Investigations based on rodents and their insulin genes have provided invaluable insights into diabetes and the workings of insulin promoters. However, the findings reported here illustrate that notable dissimilarities exist between the human and rodent promoters, which may reflect both divergence and the degree to which these promoters have been studied. The atypical characteristics of rodent insulin promoters are exemplified most manifestly with the rat insulin 1 promoter, whose unusual attributes include an active dominant CCAAT site overlapping the single CRE site, HNF-1α, and HNF-4α regulatory elements; a functional Isl-1 binding site at A3/A4; a STAT-3 binding site; a potential COUP-TFII binding site; a consensus-containing E2 site; loss of GG boxes; lower conservation of A3 flanking regions; and changed spacing between regulatory elements in the C1-E1-A1 module leading to alternative synergistic interactions. The most plausible basis for the complexity of rodent insulin promoters is the duplication of their associated genes. Gene duplication can lead to functional divergence of the cis-regulatory elements (135,136) that can be swift even in recently duplicated genes (137). In addition, the signaling pathways regulating an essential gene like insulin will undoubtedly incorporate redundancy to extend responses and to act as a buffer against the consequences of mutation of key components. The fundamental differences in regulatory elements should serve as a salutary warning to be cautious when extrapolating rodent-based data to humans.
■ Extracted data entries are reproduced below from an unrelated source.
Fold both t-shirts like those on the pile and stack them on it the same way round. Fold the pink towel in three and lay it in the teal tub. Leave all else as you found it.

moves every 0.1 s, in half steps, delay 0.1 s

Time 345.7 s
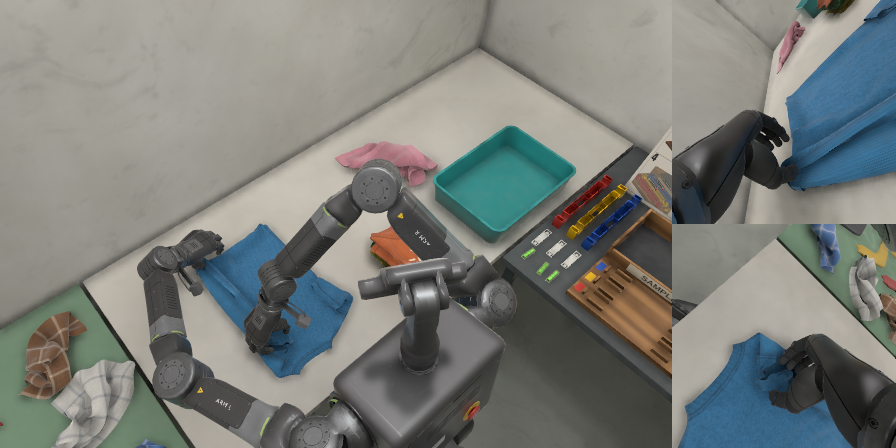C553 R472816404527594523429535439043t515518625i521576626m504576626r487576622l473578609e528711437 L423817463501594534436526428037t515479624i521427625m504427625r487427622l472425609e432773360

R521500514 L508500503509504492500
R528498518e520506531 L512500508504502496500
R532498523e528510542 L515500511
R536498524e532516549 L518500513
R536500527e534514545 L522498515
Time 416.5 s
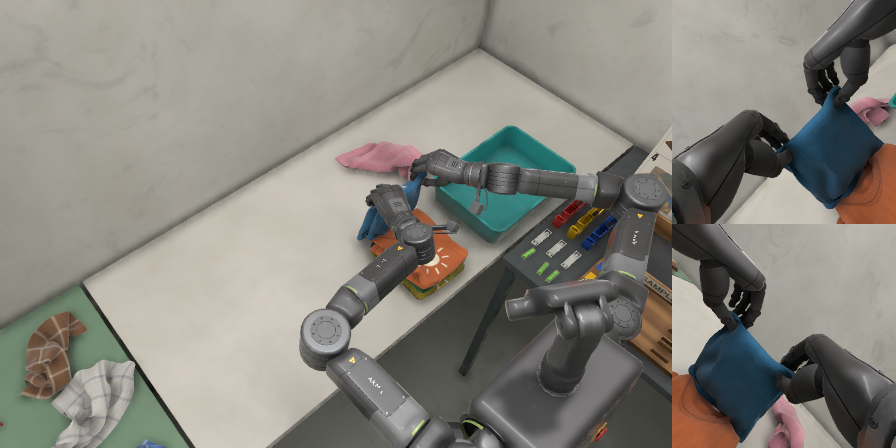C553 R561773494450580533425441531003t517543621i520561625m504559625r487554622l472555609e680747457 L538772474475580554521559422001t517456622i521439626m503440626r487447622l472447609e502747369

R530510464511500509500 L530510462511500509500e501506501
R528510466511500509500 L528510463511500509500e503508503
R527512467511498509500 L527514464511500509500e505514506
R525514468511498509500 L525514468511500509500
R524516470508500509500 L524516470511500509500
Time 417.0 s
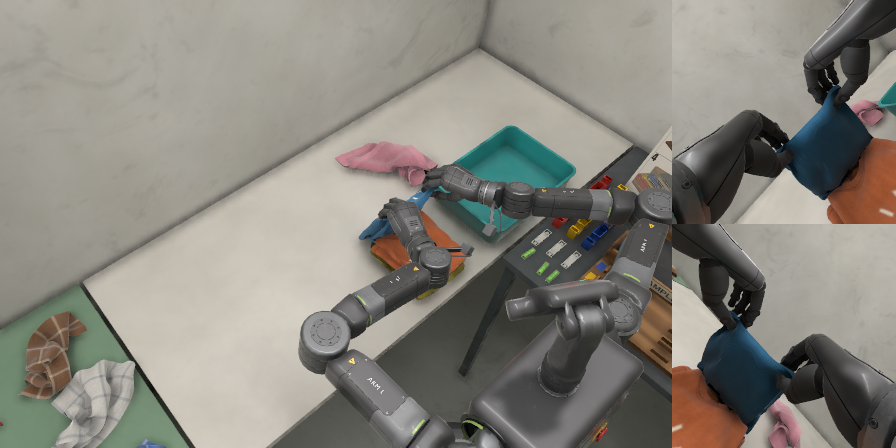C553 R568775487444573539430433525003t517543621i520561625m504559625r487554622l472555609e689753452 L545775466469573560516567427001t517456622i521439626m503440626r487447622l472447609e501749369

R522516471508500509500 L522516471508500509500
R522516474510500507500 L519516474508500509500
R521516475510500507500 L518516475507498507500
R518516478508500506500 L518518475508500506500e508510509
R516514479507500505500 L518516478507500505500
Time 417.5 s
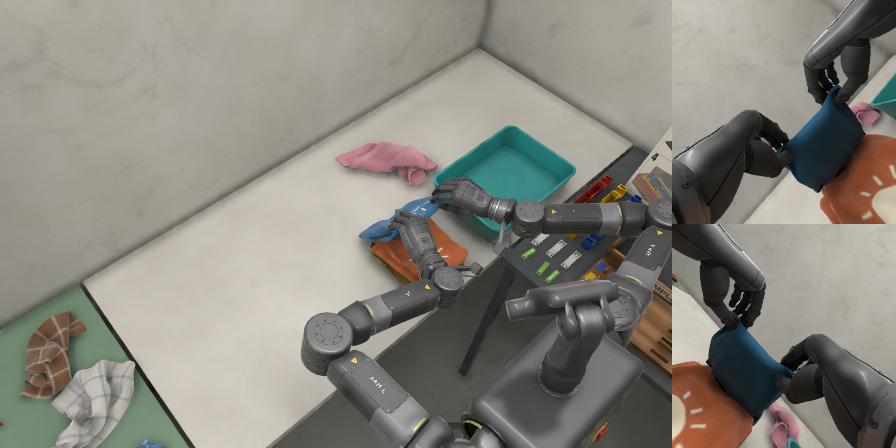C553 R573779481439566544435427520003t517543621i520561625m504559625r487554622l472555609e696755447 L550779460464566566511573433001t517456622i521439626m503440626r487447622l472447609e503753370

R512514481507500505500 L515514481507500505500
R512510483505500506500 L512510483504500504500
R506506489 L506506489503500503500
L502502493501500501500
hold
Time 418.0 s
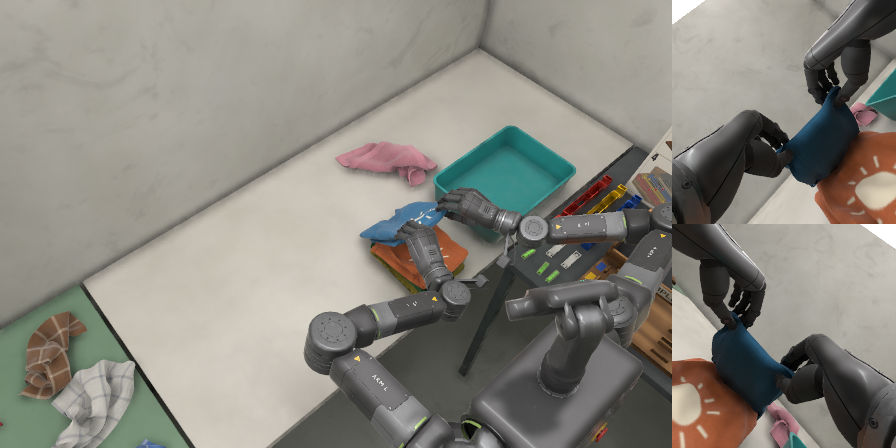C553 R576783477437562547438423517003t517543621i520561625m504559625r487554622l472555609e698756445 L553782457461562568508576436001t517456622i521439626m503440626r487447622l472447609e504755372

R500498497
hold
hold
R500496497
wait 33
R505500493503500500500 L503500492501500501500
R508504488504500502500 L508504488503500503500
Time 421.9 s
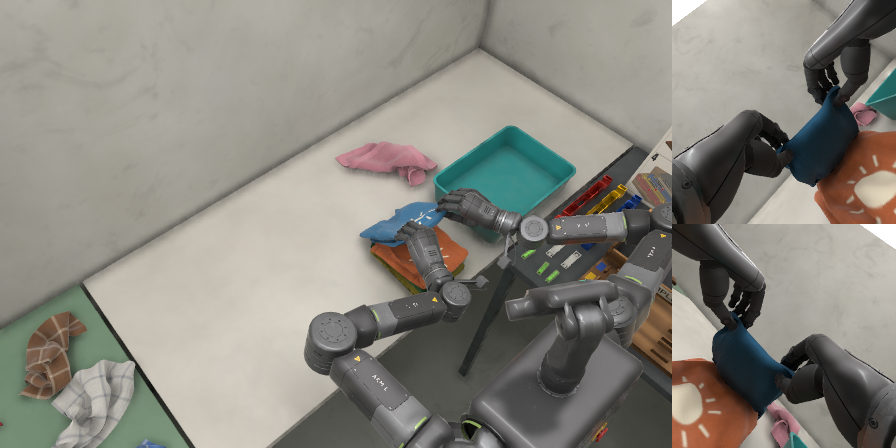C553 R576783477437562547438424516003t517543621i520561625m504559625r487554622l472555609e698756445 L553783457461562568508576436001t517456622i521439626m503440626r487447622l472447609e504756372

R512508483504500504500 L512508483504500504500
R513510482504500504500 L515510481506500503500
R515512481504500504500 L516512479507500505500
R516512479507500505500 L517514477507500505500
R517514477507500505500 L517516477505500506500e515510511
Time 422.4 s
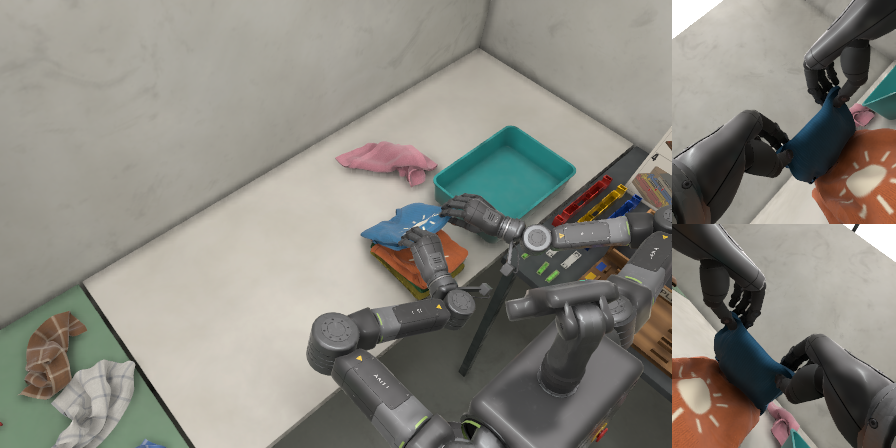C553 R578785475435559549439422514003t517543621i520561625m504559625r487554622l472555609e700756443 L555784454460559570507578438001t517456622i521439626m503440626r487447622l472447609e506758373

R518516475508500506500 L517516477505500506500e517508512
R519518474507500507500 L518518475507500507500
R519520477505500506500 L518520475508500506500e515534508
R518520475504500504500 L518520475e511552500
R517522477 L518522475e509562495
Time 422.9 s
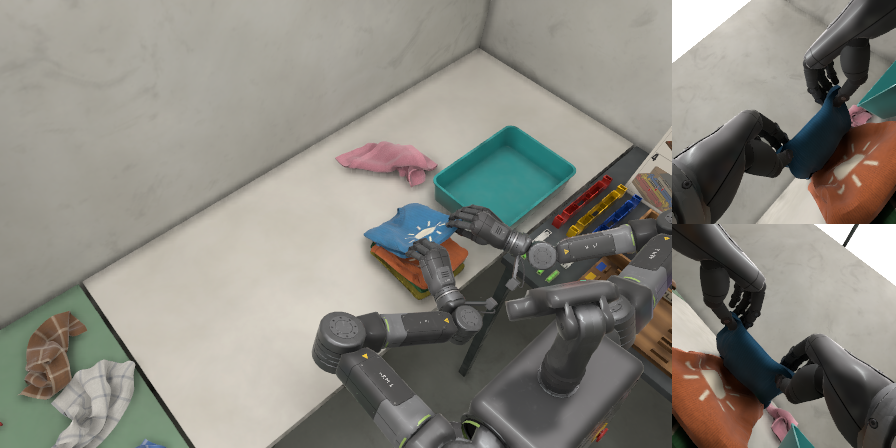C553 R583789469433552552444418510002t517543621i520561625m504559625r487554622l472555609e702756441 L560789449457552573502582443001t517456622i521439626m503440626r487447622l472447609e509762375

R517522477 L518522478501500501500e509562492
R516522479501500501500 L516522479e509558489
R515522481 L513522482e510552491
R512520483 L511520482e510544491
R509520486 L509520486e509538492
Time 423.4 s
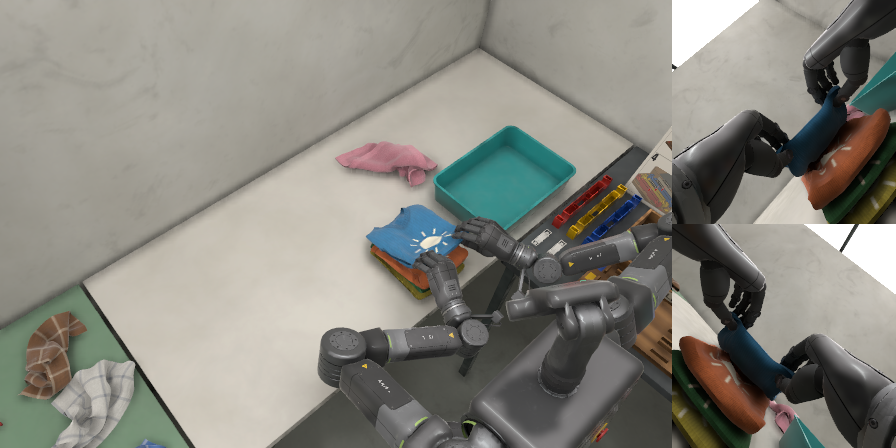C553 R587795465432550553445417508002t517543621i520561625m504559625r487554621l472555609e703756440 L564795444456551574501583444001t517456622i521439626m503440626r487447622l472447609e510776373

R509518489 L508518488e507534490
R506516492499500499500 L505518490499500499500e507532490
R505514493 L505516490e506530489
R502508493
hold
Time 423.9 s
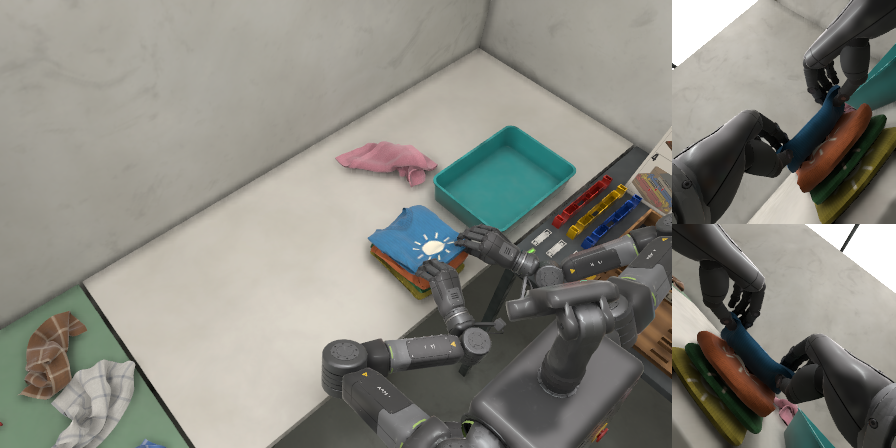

A major obstacle in diabetes research has been the lack of a human pancreatic β-cell line that is functionally equivalent to primary β-cells. It is essential that new human β-cell lines be developed and widely distributed in order that physiologically and medically relevant studies on the human insulin promoter can be carried out. This is especially true of in vivo epigenetic and ChIP-based experiments that will accurately map the position and define the role of nucleosomes and undoubtedly help to unravel the precise mechanisms responsible for insulin gene regulation.
These are exciting times as genome sequencing progresses rapidly. The availability of insulin genes from a wider range of species will provide tools that will permit the relatively straightforward answering of points raised in this report and allow us to advance our comprehension and appreciation of the subtle and sophisticated insulin promoter.